Across many observational studies, herpes simplex virus type 2 (HSV-2) infection is associated with two-fold to three-fold increased risk for HIV-1 infection. Celum and colleagues investigated whether HSV-2 suppression with aciclovir would reduce the risk of HIV-1 acquisition. The authors undertook a double-blind, randomised, placebo-controlled phase III trial in HIV-negative, HSV-2 seropositive women in Africa and men who have sex with men from sites in Peru and the USA. Participants were randomly assigned by block randomisation to twice daily aciclovir 400 mg (n=1637) or matching placebo (n=1640) for 12-18 months, and were seen monthly for dispensation of study drug, adherence counselling and measurement by pill count and self-reporting, and risk reduction counselling, and every 3 months for genital examination and HIV testing. The primary outcome was HIV-1 acquisition and secondary was incidence of genital ulcers.

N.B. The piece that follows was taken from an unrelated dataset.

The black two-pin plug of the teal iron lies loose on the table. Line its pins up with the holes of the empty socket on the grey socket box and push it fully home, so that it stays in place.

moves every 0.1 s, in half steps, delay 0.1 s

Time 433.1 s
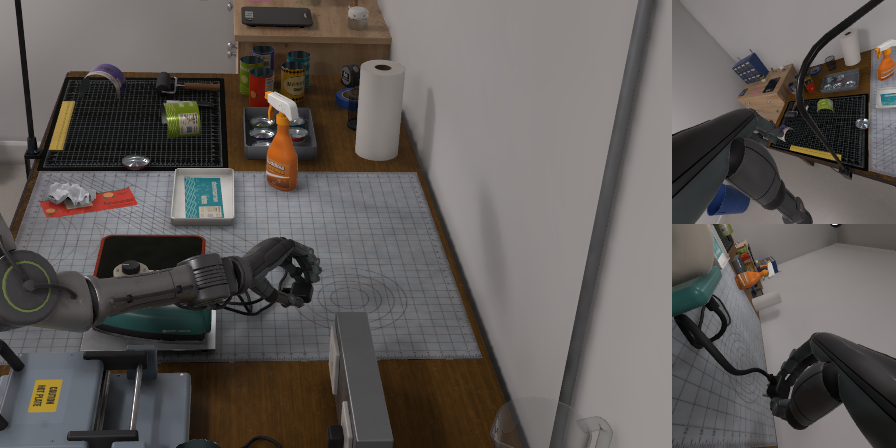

Analysis was by intention to treat. This study is registered with ClinicalTrials.gov, number NCT00076232. 3172 participants (1358 women, 1814 men who have sex with men) were included in the primary dataset (1581 in aciclovir group, 1591 in control group). The incidence of HIV-1 was 3.9 per 100 person-years in the aciclovir group (75 events in 1935 person-years of follow-up) and 3.3 per 100 person-years in the placebo group (64 events in 1969 person-years of follow-up; hazard ratio 1.16 [95% CI 0.83-1.62]). Incidence of genital ulcers on examination was reduced by 47% (relative risk 0.53 [0.46-0.62]) and HSV-2 positive genital ulcers by 63% (0.37 [0.31-0.45]) in the aciclovir group. Adherence to dispensed study drug was 94% in the aciclovir group and 94% in the placebo group, and 85% of expected doses in the aciclovir group and 86% in the placebo group. Retention was 85% at 18 months in both groups (1028 of 1212 in aciclovir group, 1030 of 1208 in placebo group). The authors recorded no serious events related to the study drug. Their results show that suppressive therapy with standard doses of aciclovir is not effective in reduction of HIV-1 acquisition in HSV-2 seropositive women and men who have sex with men. Novel strategies are needed to interrupt interactions between HSV-2 and HIV-1.

Editors´note: Despite well-founded epidemiological observations, biological plausibility, and mathematical modelling, a protective effect of herpes suppression was not found in this large trial nor in a smaller, similar study in Tanzania (Watson-Jones, Weiss, Rusizoka et al. N Engl J Med. 2008;358(15):1560-71). Studies are ongoing to assess whether co-infected (HIV-1, HSV-2) individuals in serodiscordant couples are less likely to transmit HIV if they achieve HSV-2 suppression and have slower HIV disease progression. Nevertheless, an effective herpes simplex virus vaccine is urgently needed.